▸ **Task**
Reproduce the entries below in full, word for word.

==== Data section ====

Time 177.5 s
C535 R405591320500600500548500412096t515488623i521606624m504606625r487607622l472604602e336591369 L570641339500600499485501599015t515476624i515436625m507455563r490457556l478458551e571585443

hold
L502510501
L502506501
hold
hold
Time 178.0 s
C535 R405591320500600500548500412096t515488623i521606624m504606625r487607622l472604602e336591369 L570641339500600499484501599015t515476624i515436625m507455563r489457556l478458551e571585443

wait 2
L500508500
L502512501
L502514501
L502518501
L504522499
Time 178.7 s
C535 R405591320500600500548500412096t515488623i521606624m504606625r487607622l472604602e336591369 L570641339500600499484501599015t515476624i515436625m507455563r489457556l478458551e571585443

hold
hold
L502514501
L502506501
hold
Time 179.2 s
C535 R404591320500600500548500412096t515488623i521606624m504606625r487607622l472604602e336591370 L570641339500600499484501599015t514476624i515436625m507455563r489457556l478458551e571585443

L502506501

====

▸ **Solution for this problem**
Time 177.5 s
C535 R405591320500600500548500412096t515488623i521606624m504606625r487607622l472604602e336591369 L570641339500600499485501599015t515476624i515436625m507455563r490457556l478458551e571585443

hold
L502510501
L502506501
hold
hold
Time 178.0 s
C535 R405591320500600500548500412096t515488623i521606624m504606625r487607622l472604602e336591369 L570641339500600499484501599015t515476624i515436625m507455563r489457556l478458551e571585443

wait 2
L500508500
L502512501
L502514501
L502518501
L504522499
Time 178.7 s
C535 R405591320500600500548500412096t515488623i521606624m504606625r487607622l472604602e336591369 L570641339500600499484501599015t515476624i515436625m507455563r489457556l478458551e571585443

hold
hold
L502514501
L502506501
hold
Time 179.2 s
C535 R404591320500600500548500412096t515488623i521606624m504606625r487607622l472604602e336591370 L570641339500600499484501599015t514476624i515436625m507455563r489457556l478458551e571585443

L502506501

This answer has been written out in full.